|Institution:||University of Patras|
|Keywords:||Semiconductor nanostructures; Effective mass approximation; Linear and nonlinear optical properties; Pseudopotential theory; Configuration interaction; 537.622 6; Νανοδομές ημιαγωγών; Προσέγγιση ενεργούς μάζας; Γραμμικές και μη γραμμικές οπτικές ιδιότητες; Μέθοδος ψευδοδυναμικών; Αλληλεπίδραση διαμορφώσεων|
|Full text PDF:||http://hdl.handle.net/10889/8431|
The goal of this Thesis is to study the electronic and optical properties of semiconductor nanostructures by employing different theories. The work present in this Thesis is divided into three parts. Part I is devoted to the effective-mass theory and its several applications. A general description of the effective mass theory and several ways of solving the effective-mass Schrodinger equation with an emphasis on the potential morphing method are given in the first chapter. In the following few chapters, we apply these theories in many realistic systems for the study of many properties.
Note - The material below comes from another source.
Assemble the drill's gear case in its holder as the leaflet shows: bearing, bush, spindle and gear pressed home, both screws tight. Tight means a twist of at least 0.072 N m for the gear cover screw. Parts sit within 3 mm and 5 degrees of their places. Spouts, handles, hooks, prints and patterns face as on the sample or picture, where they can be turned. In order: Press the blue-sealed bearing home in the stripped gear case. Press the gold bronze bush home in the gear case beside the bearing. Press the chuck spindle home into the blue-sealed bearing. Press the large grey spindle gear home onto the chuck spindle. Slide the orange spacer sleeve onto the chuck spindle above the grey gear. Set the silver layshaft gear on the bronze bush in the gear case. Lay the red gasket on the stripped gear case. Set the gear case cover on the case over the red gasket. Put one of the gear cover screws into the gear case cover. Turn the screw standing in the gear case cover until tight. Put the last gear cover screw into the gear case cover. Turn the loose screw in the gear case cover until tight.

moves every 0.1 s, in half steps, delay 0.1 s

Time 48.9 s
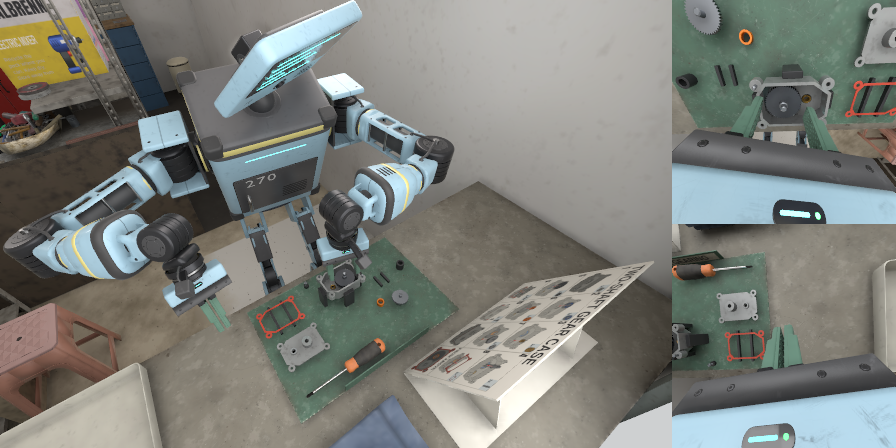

They include: i) the binding energy of hydrogentic donor impurity in semiconductor quantum dots under the influence of static electric field and/or magnetic field, ii) the linear and nonlinear optical properties associated with intraband transitions in semiconductor quantum dots, core shell quantum dots and quantum-dot-quantum-ring systems. Part II is devoted to the pseudopotential theory and its several applications. The background theories primarily regarding to the empirical pseudopotential method and configuration interaction approach are described in the first chapter. In the following few chapters, we employ these theories for the study of the electronic and optical properties of many nanostructures of group II-VI materials. The optical properties studied herein include the band gap, Stokes shift, exciton fine structure, optical polarization and absorption spectra. Part III is devoted to the appendix, where twelve published papers are presented.